There is no universally successful approach beyond re-reading a document, in its entirety, after every change is made. There is no substitute for “knowing” the entire document. More efficient approaches include avoiding the “anywhere” in this document approach. Other approaches are to be sure to place related provisions in proximity to each other. Don’t put a last-minute “insurance” related clause at the end of the document where the insurance provisions are in the middle. When the parties finally agree that one party will reimburse another for damage caused by the reimbursing party, recognize that insurance might have covered such a loss.
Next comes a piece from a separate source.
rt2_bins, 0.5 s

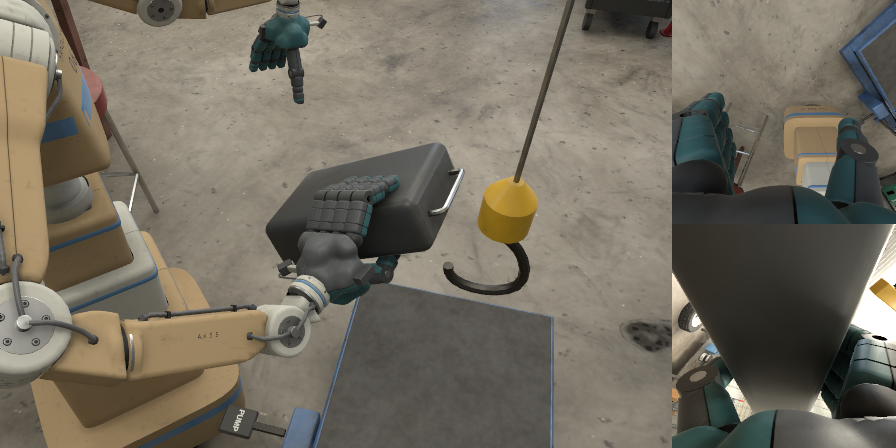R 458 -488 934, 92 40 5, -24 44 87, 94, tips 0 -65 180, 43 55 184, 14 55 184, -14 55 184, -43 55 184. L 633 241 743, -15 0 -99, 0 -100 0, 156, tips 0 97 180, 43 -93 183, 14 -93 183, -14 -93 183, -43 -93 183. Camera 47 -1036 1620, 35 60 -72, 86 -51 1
So, place that provision near the insurance language and realize that insurance is implicated. Then, read the document to make sure that its existing text doesn’t say that “no party will have any liability to the other if the other’s insurance policies cover the loss.” Or worse, “if the other party could have insured for such a loss.” After all, what did the parties intend when they made their last-minute change? Didn’t they remember that the risk of the argued-over loss was already covered by the insurance provision and its “notwithstanding” language?
And, the best approach is to avoid “last-minute” changes, ones made without time for reflection or thoughtful drafting.
At a minimum, if we are going to add a last-minute provision to a carefully thought-out document, searching for the “notwithstanding” sentences might make sense. And, it might be worth an hour or so to review each form document using the same approach – find each “notwithstanding” and focus on whether its scope is limited to its intended purpose. Technology will find this “signal” word, but our “skill” will evaluate its effect.
Drafting “good” documents takes thought and work. We know that because many litigated disputes aren’t over the substance of the dispute, but over what the parties intended when they memorialized their agreement.
Hi Ira – This is a good posting on the general topic of Devil is in the Details – often a BORING subject to those who aren’t required to get deep into the weeds of drafting a document. It’s also a great reminder about these “exception” sentences. When drafting an exception, as you note, I try to include a reference back to the specific general clause to which I’m drafting this one exception, so I’m relieved to see you note that item. Also, even though it can make the sentence longer, I lean toward ” …; provided, however, …” and then go on to detail the exception as part of making it clear that this last part of the sentence is “excepting” the first general part of the sentence. I’m also a fan of using subsection numbers wherever useful, such as (a), (b), (c), or similar, and then the exception can specifically reference the general provision that is identified by the particular subsection numbers (if this otherwise works in the sentence). Drafting documents can feel like such a high wire act at times!